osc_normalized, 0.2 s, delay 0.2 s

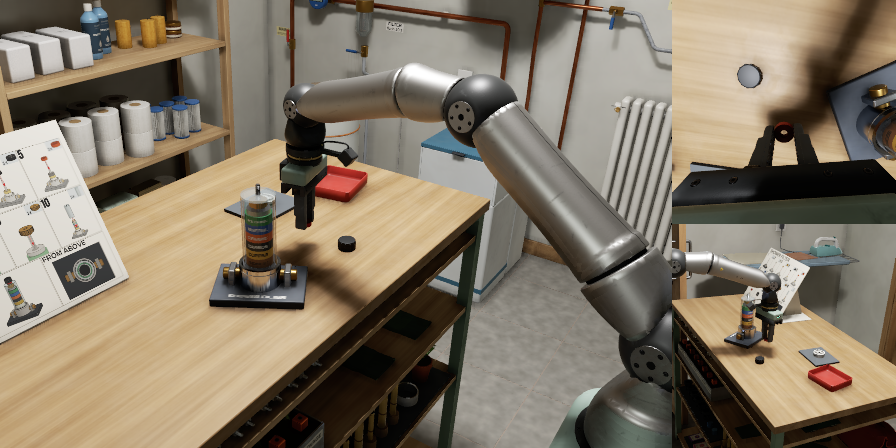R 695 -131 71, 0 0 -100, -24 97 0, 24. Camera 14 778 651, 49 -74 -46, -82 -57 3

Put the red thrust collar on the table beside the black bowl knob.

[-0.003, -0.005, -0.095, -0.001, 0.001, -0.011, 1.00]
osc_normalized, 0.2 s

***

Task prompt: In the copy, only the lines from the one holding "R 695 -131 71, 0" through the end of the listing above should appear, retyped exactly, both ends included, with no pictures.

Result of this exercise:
R 695 -131 71, 0 0 -100, -24 97 0, 24. Camera 14 778 651, 49 -74 -46, -82 -57 3

Put the red thrust collar on the table beside the black bowl knob.

[-0.003, -0.005, -0.095, -0.001, 0.001, -0.011, 1.00]
osc_normalized, 0.2 s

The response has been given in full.